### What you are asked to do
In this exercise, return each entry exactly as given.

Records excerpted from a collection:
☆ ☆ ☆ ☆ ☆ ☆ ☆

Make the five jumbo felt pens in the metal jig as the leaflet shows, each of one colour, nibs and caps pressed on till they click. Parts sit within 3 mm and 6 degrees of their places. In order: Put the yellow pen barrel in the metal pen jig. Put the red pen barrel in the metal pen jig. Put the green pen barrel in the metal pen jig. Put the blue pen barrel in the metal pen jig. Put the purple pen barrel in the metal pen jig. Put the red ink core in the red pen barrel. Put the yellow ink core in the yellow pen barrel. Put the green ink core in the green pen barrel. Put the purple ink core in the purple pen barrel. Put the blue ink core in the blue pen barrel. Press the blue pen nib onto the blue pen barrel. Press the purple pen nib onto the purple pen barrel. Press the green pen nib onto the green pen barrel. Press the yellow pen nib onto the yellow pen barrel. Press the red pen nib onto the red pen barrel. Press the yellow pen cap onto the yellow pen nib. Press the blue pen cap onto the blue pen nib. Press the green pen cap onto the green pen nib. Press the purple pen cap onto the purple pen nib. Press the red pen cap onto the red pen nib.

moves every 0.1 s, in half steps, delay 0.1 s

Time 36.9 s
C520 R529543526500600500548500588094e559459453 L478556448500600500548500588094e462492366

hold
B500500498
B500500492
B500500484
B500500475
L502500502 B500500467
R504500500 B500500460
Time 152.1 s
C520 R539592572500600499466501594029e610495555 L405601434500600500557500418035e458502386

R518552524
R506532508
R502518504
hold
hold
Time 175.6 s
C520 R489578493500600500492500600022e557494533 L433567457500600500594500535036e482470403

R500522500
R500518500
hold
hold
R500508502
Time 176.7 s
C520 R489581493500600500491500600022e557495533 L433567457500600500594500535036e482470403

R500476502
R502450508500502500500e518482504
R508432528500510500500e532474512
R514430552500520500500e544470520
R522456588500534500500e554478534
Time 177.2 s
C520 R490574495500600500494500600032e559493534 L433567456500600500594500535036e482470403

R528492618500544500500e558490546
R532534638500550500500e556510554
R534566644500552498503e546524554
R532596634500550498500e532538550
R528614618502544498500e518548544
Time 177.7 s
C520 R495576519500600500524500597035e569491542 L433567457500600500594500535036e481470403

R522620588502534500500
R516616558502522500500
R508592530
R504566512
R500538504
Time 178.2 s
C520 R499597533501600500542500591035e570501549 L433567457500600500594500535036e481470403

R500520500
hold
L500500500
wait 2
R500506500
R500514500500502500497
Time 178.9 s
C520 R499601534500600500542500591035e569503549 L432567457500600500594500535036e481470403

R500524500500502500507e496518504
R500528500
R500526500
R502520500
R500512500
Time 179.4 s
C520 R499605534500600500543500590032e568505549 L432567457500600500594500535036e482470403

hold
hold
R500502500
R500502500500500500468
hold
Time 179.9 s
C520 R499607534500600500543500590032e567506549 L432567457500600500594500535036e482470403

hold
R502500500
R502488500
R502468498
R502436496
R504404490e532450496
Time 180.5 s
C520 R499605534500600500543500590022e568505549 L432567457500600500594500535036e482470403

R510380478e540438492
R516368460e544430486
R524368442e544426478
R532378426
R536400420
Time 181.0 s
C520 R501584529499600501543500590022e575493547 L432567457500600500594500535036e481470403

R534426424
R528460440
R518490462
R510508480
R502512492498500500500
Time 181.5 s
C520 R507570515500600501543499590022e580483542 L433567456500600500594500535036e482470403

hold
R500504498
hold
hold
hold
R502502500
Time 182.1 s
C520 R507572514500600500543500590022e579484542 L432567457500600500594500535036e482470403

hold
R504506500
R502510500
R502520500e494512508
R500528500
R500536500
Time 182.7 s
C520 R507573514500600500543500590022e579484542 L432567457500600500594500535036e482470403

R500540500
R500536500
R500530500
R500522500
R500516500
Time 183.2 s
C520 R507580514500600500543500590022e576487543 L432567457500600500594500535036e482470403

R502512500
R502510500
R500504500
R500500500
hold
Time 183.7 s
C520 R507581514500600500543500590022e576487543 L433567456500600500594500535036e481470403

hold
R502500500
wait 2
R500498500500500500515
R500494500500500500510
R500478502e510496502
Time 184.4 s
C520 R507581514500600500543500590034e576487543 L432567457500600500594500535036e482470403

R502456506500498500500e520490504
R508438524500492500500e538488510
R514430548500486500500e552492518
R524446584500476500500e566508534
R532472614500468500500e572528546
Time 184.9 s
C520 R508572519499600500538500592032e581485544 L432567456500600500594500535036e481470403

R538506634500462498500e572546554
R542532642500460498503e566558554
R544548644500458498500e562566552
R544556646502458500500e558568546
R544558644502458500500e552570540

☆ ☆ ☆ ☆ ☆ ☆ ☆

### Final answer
Make the five jumbo felt pens in the metal jig as the leaflet shows, each of one colour, nibs and caps pressed on till they click. Parts sit within 3 mm and 6 degrees of their places. In order: Put the yellow pen barrel in the metal pen jig. Put the red pen barrel in the metal pen jig. Put the green pen barrel in the metal pen jig. Put the blue pen barrel in the metal pen jig. Put the purple pen barrel in the metal pen jig. Put the red ink core in the red pen barrel. Put the yellow ink core in the yellow pen barrel. Put the green ink core in the green pen barrel. Put the purple ink core in the purple pen barrel. Put the blue ink core in the blue pen barrel. Press the blue pen nib onto the blue pen barrel. Press the purple pen nib onto the purple pen barrel. Press the green pen nib onto the green pen barrel. Press the yellow pen nib onto the yellow pen barrel. Press the red pen nib onto the red pen barrel. Press the yellow pen cap onto the yellow pen nib. Press the blue pen cap onto the blue pen nib. Press the green pen cap onto the green pen nib. Press the purple pen cap onto the purple pen nib. Press the red pen cap onto the red pen nib.

moves every 0.1 s, in half steps, delay 0.1 s

Time 36.9 s
C520 R529543526500600500548500588094e559459453 L478556448500600500548500588094e462492366

hold
B500500498
B500500492
B500500484
B500500475
L502500502 B500500467
R504500500 B500500460
Time 152.1 s
C520 R539592572500600499466501594029e610495555 L405601434500600500557500418035e458502386

R518552524
R506532508
R502518504
hold
hold
Time 175.6 s
C520 R489578493500600500492500600022e557494533 L433567457500600500594500535036e482470403

R500522500
R500518500
hold
hold
R500508502
Time 176.7 s
C520 R489581493500600500491500600022e557495533 L433567457500600500594500535036e482470403

R500476502
R502450508500502500500e518482504
R508432528500510500500e532474512
R514430552500520500500e544470520
R522456588500534500500e554478534
Time 177.2 s
C520 R490574495500600500494500600032e559493534 L433567456500600500594500535036e482470403

R528492618500544500500e558490546
R532534638500550500500e556510554
R534566644500552498503e546524554
R532596634500550498500e532538550
R528614618502544498500e518548544
Time 177.7 s
C520 R495576519500600500524500597035e569491542 L433567457500600500594500535036e481470403

R522620588502534500500
R516616558502522500500
R508592530
R504566512
R500538504
Time 178.2 s
C520 R499597533501600500542500591035e570501549 L433567457500600500594500535036e481470403

R500520500
hold
L500500500
wait 2
R500506500
R500514500500502500497
Time 178.9 s
C520 R499601534500600500542500591035e569503549 L432567457500600500594500535036e481470403

R500524500500502500507e496518504
R500528500
R500526500
R502520500
R500512500
Time 179.4 s
C520 R499605534500600500543500590032e568505549 L432567457500600500594500535036e482470403

hold
hold
R500502500
R500502500500500500468
hold
Time 179.9 s
C520 R499607534500600500543500590032e567506549 L432567457500600500594500535036e482470403

hold
R502500500
R502488500
R502468498
R502436496
R504404490e532450496
Time 180.5 s
C520 R499605534500600500543500590022e568505549 L432567457500600500594500535036e482470403

R510380478e540438492
R516368460e544430486
R524368442e544426478
R532378426
R536400420
Time 181.0 s
C520 R501584529499600501543500590022e575493547 L432567457500600500594500535036e481470403

R534426424
R528460440
R518490462
R510508480
R502512492498500500500
Time 181.5 s
C520 R507570515500600501543499590022e580483542 L433567456500600500594500535036e482470403

hold
R500504498
hold
hold
hold
R502502500
Time 182.1 s
C520 R507572514500600500543500590022e579484542 L432567457500600500594500535036e482470403

hold
R504506500
R502510500
R502520500e494512508
R500528500
R500536500
Time 182.7 s
C520 R507573514500600500543500590022e579484542 L432567457500600500594500535036e482470403

R500540500
R500536500
R500530500
R500522500
R500516500
Time 183.2 s
C520 R507580514500600500543500590022e576487543 L432567457500600500594500535036e482470403

R502512500
R502510500
R500504500
R500500500
hold
Time 183.7 s
C520 R507581514500600500543500590022e576487543 L433567456500600500594500535036e481470403

hold
R502500500
wait 2
R500498500500500500515
R500494500500500500510
R500478502e510496502
Time 184.4 s
C520 R507581514500600500543500590034e576487543 L432567457500600500594500535036e482470403

R502456506500498500500e520490504
R508438524500492500500e538488510
R514430548500486500500e552492518
R524446584500476500500e566508534
R532472614500468500500e572528546
Time 184.9 s
C520 R508572519499600500538500592032e581485544 L432567456500600500594500535036e481470403

R538506634500462498500e572546554
R542532642500460498503e566558554
R544548644500458498500e562566552
R544556646502458500500e558568546
R544558644502458500500e552570540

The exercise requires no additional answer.